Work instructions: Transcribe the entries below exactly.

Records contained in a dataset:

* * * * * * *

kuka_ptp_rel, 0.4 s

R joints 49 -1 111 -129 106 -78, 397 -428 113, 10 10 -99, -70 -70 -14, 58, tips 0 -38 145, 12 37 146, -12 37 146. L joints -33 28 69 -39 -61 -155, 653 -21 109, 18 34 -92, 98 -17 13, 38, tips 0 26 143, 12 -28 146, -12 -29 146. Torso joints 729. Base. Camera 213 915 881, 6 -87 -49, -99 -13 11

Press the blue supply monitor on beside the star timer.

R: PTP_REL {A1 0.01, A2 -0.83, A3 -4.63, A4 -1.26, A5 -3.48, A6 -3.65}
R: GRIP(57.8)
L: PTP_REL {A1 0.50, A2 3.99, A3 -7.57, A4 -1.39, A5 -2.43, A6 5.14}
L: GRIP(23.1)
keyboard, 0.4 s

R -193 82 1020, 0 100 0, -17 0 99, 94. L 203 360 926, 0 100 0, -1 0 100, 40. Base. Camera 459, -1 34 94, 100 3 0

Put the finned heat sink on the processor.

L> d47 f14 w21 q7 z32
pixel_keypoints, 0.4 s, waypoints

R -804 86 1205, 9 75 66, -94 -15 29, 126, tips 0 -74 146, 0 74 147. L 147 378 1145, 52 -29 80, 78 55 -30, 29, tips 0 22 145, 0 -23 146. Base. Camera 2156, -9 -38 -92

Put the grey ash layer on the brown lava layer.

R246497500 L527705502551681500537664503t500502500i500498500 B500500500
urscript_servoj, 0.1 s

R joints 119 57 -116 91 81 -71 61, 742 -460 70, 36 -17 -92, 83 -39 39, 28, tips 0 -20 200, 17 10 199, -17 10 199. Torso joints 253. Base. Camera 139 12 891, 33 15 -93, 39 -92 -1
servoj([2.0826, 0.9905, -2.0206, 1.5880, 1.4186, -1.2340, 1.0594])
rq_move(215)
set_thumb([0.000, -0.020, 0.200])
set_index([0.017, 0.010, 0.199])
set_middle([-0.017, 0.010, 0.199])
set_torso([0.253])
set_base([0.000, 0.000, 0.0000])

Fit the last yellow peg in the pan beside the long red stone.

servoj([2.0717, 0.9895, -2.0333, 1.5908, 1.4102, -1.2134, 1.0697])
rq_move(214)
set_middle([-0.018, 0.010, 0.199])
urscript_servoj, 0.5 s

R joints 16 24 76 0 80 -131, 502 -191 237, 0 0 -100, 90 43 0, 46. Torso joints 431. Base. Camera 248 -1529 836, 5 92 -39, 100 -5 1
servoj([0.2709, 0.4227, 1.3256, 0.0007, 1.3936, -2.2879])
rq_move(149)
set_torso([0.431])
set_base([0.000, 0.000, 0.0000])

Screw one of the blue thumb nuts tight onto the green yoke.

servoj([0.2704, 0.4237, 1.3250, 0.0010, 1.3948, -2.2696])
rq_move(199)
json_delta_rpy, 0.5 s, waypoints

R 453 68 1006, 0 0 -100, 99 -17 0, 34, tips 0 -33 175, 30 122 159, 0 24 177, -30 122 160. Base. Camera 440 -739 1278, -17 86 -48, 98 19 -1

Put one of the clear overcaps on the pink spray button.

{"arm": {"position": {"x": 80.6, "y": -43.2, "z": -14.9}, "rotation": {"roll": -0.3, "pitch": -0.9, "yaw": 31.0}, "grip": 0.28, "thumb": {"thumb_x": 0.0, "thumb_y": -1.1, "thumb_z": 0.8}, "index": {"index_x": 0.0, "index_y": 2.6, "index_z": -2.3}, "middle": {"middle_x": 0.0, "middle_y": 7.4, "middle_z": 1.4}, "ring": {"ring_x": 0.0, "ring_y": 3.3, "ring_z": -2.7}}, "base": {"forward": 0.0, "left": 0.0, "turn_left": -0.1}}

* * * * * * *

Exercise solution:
kuka_ptp_rel, 0.4 s

R joints 49 -1 111 -129 106 -78, 397 -428 113, 10 10 -99, -70 -70 -14, 58, tips 0 -38 145, 12 37 146, -12 37 146. L joints -33 28 69 -39 -61 -155, 653 -21 109, 18 34 -92, 98 -17 13, 38, tips 0 26 143, 12 -28 146, -12 -29 146. Torso joints 729. Base. Camera 213 915 881, 6 -87 -49, -99 -13 11

Press the blue supply monitor on beside the star timer.

R: PTP_REL {A1 0.01, A2 -0.83, A3 -4.63, A4 -1.26, A5 -3.48, A6 -3.65}
R: GRIP(57.8)
L: PTP_REL {A1 0.50, A2 3.99, A3 -7.57, A4 -1.39, A5 -2.43, A6 5.14}
L: GRIP(23.1)
keyboard, 0.4 s

R -193 82 1020, 0 100 0, -17 0 99, 94. L 203 360 926, 0 100 0, -1 0 100, 40. Base. Camera 459, -1 34 94, 100 3 0

Put the finned heat sink on the processor.

L> d47 f14 w21 q7 z32
pixel_keypoints, 0.4 s, waypoints

R -804 86 1205, 9 75 66, -94 -15 29, 126, tips 0 -74 146, 0 74 147. L 147 378 1145, 52 -29 80, 78 55 -30, 29, tips 0 22 145, 0 -23 146. Base. Camera 2156, -9 -38 -92

Put the grey ash layer on the brown lava layer.

R246497500 L527705502551681500537664503t500502500i500498500 B500500500
urscript_servoj, 0.1 s

R joints 119 57 -116 91 81 -71 61, 742 -460 70, 36 -17 -92, 83 -39 39, 28, tips 0 -20 200, 17 10 199, -17 10 199. Torso joints 253. Base. Camera 139 12 891, 33 15 -93, 39 -92 -1
servoj([2.0826, 0.9905, -2.0206, 1.5880, 1.4186, -1.2340, 1.0594])
rq_move(215)
set_thumb([0.000, -0.020, 0.200])
set_index([0.017, 0.010, 0.199])
set_middle([-0.017, 0.010, 0.199])
set_torso([0.253])
set_base([0.000, 0.000, 0.0000])

Fit the last yellow peg in the pan beside the long red stone.

servoj([2.0717, 0.9895, -2.0333, 1.5908, 1.4102, -1.2134, 1.0697])
rq_move(214)
set_middle([-0.018, 0.010, 0.199])
urscript_servoj, 0.5 s

R joints 16 24 76 0 80 -131, 502 -191 237, 0 0 -100, 90 43 0, 46. Torso joints 431. Base. Camera 248 -1529 836, 5 92 -39, 100 -5 1
servoj([0.2709, 0.4227, 1.3256, 0.0007, 1.3936, -2.2879])
rq_move(149)
set_torso([0.431])
set_base([0.000, 0.000, 0.0000])

Screw one of the blue thumb nuts tight onto the green yoke.

servoj([0.2704, 0.4237, 1.3250, 0.0010, 1.3948, -2.2696])
rq_move(199)
json_delta_rpy, 0.5 s, waypoints

R 453 68 1006, 0 0 -100, 99 -17 0, 34, tips 0 -33 175, 30 122 159, 0 24 177, -30 122 160. Base. Camera 440 -739 1278, -17 86 -48, 98 19 -1

Put one of the clear overcaps on the pink spray button.

{"arm": {"position": {"x": 80.6, "y": -43.2, "z": -14.9}, "rotation": {"roll": -0.3, "pitch": -0.9, "yaw": 31.0}, "grip": 0.28, "thumb": {"thumb_x": 0.0, "thumb_y": -1.1, "thumb_z": 0.8}, "index": {"index_x": 0.0, "index_y": 2.6, "index_z": -2.3}, "middle": {"middle_x": 0.0, "middle_y": 7.4, "middle_z": 1.4}, "ring": {"ring_x": 0.0, "ring_y": 3.3, "ring_z": -2.7}}, "base": {"forward": 0.0, "left": 0.0, "turn_left": -0.1}}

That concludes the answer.